There's also a technical advantage attendant to Exadata. Integrated and optimized systems have a spillover effect in that they support the more rapid advance of compute platforms than would otherwise occur in a grind-it-out commodity market.
I got some perspective on this earlier this year when I talked with John Fowler, Oracle's executive vice president of systems. He talked about some of the internal optimizations being designed into Exadata, aimed at reducing latency (the amount of time needed to access data): "What we did with Exadata is design a set of flash components, which became part of the storage server, that get used by the partitioned database query engine. . . With Exadata, we've a constructed a completely integrated appliance where we put together storage, Infiniband fabric, and servers together with the software. We've designed the storage of Exadata so a portion of the database queries are actually executed on the storage side. In fact, [we've] partitioned some of the database and put it on the storage side. So this is a complete holistic design."
Now, it's true that focusing on decreased storage latency isn't unique to optimized systems; regular servers are taking this approach, too. Still, I do believe that the high-performance patina surrounding integrated platforms drives this stuff forward very rapidly.
I also don't want to pretend that Exadata makes everything smooth sailing for Oracle on the business front. As Global CIO guru Bob Evans relates in his latest column, IBM is going directly after Oracle customers in the market for integrated and optimized systems.
But this is a good battle, at least from the perspective of people who are interested in a scenario where advancing technology lifts all boats.
Of course, the danger in a shift towards integrated hardware-software platforms is that the server pendulum swings back from the commodity towards a market filled with what are effectively proprietary offerings. Good for vendors profits, not so good for customers' pocketbooks.
Heard From Hurd?
Finally, one prospective wild card in the equation is Mark Hurd, the new Oracle co-president who formerly ran HP. Hurd knows a lot about selling server hardware, having come over to Oracle from the server sales leader.

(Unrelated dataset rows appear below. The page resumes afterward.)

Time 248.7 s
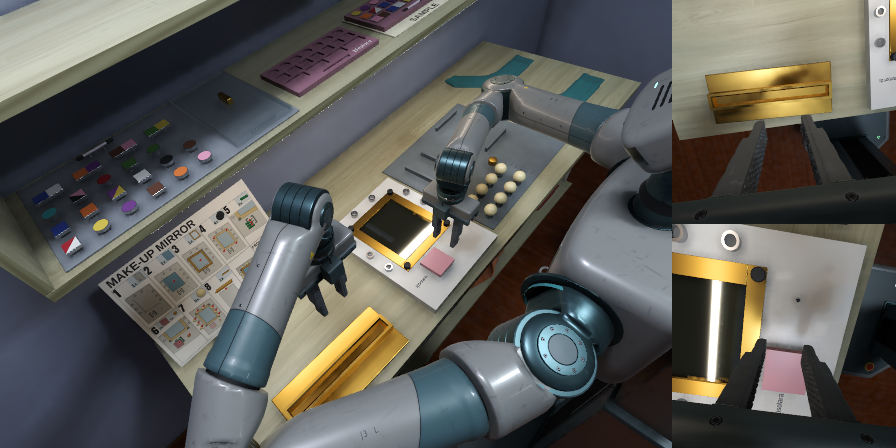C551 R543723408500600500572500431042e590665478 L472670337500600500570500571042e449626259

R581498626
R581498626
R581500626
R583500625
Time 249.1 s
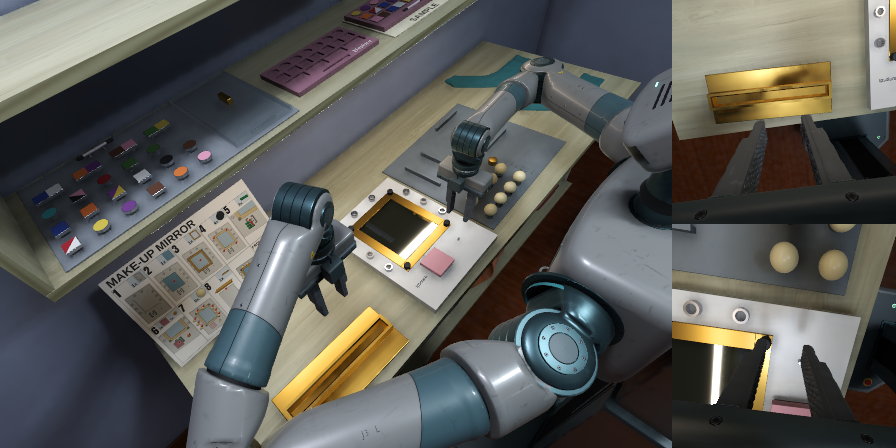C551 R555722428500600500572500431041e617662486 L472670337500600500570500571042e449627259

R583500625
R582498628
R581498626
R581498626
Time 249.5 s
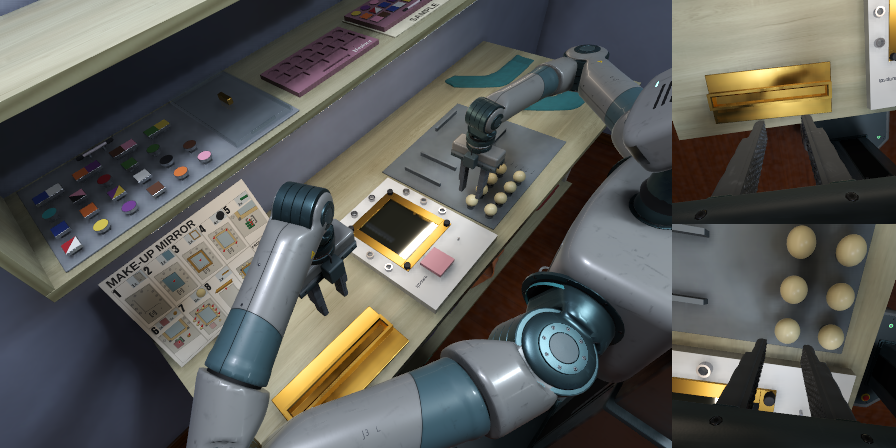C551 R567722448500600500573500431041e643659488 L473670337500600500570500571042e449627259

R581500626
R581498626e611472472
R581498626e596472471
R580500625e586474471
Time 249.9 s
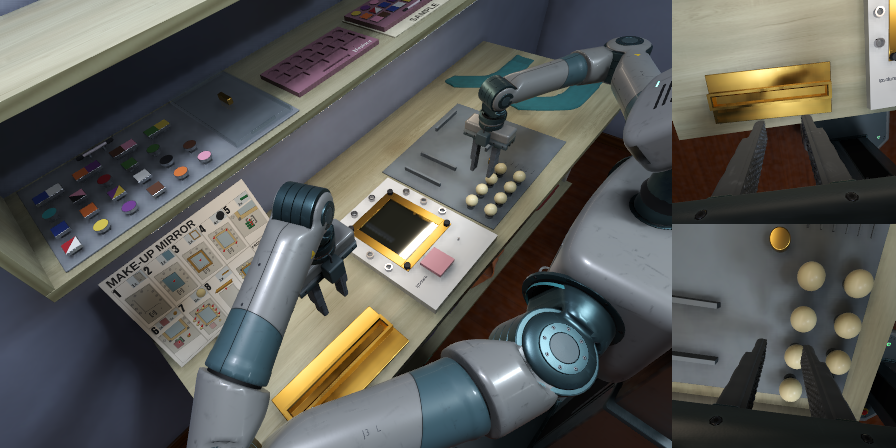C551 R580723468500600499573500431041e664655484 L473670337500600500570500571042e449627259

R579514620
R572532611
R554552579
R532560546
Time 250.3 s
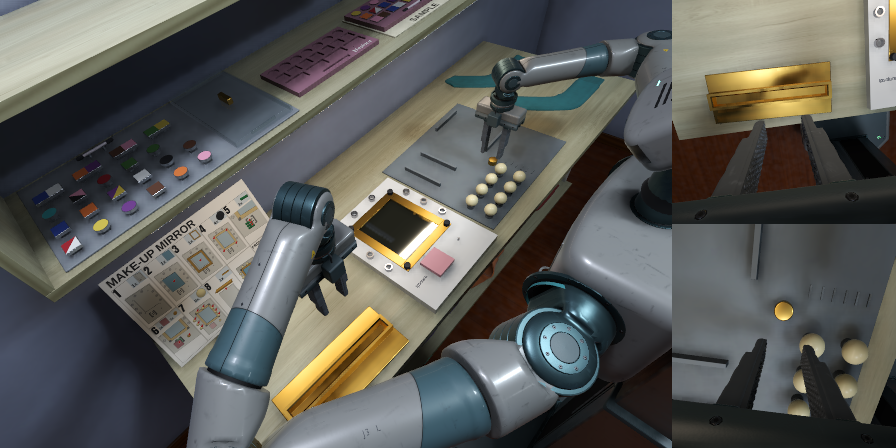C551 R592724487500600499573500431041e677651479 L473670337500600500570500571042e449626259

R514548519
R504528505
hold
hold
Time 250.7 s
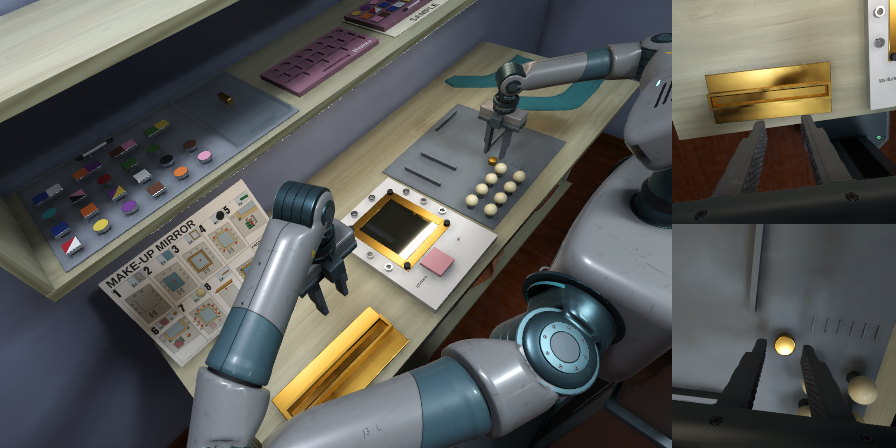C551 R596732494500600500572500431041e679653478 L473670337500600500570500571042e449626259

My thinking here is that Hurd, being an astute business operations manager, might resuscitate some of Oracle's lost commodity server volume. One can argue that Oracle is leaving money on the table simply because it's been neglecting a business which wasn't managed all that well to begin with. This is another way of saying that focusing on Exadata doesn't mean you have to let your lower end lapse.
However, Hurd undoubtedly won't change Ellison's maniacal focus on optimized systems, and that's a good thing, both for systems technology and, strategically, for Oracle.